Claudine throws her hands up. ‘Of course she did! Lydia was herself until the end. She could never let anyone have anything. She was like that from the second she could speak. If I had a new toy, she wanted it, if I ate a cake, she must take it from my plate. She stole my jewellery, my ribbons, my books. One year, on my birthday, she contrived to fall down the stairs so the whole day was spent worrying if poor, delicate Lydia was quite all right, and I was entirely forgotten about. If I had a single thing for myself she wanted it and knew exactly how to get it. That is what she did with George. She must have done; he would never have left me by choice. She seduced him, to take him from me.’

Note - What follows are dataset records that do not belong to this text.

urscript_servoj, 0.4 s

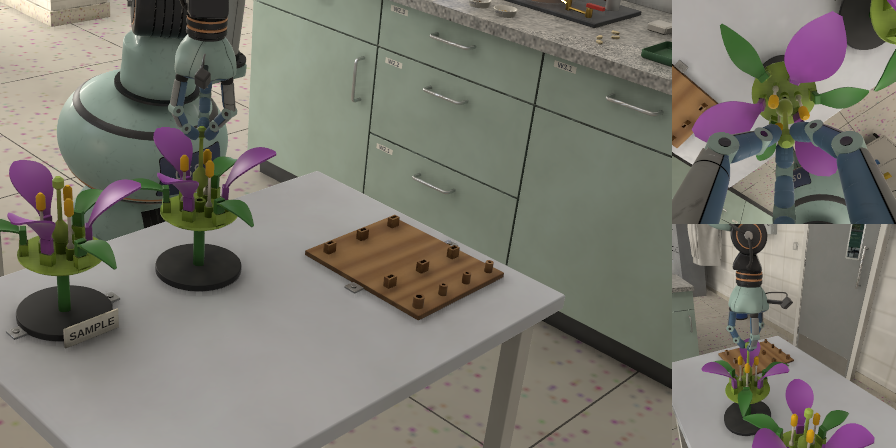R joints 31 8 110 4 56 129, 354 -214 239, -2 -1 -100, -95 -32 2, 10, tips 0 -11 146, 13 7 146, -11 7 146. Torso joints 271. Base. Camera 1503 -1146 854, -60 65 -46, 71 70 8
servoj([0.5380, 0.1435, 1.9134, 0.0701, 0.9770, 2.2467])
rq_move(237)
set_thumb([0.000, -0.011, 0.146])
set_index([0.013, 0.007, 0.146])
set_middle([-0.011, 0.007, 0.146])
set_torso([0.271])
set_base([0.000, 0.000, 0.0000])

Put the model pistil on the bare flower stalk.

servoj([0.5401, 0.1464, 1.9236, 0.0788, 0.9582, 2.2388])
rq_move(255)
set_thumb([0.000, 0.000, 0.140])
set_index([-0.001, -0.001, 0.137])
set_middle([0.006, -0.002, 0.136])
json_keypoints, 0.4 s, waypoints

‘And you killed her to take him back.’

Claudine sneers. ‘Stupid, again. That was never the plan. George told me if I came home with him we could easily live together as we wanted to, and simply push Lydia out to the country. I was a fool to believe it would be so easy.’

Odette frowns. George asked Claudine to return to England?

Claudine notices the understanding dawn across Odette’s face with a satisfied look. ‘Oh yes. Begged me back. Found me in Germany on one of his business trips, and told me he could not live without me any longer.’

‘He wouldn’t.’

Wouldn’t he?

Odette does not know why she protests anymore.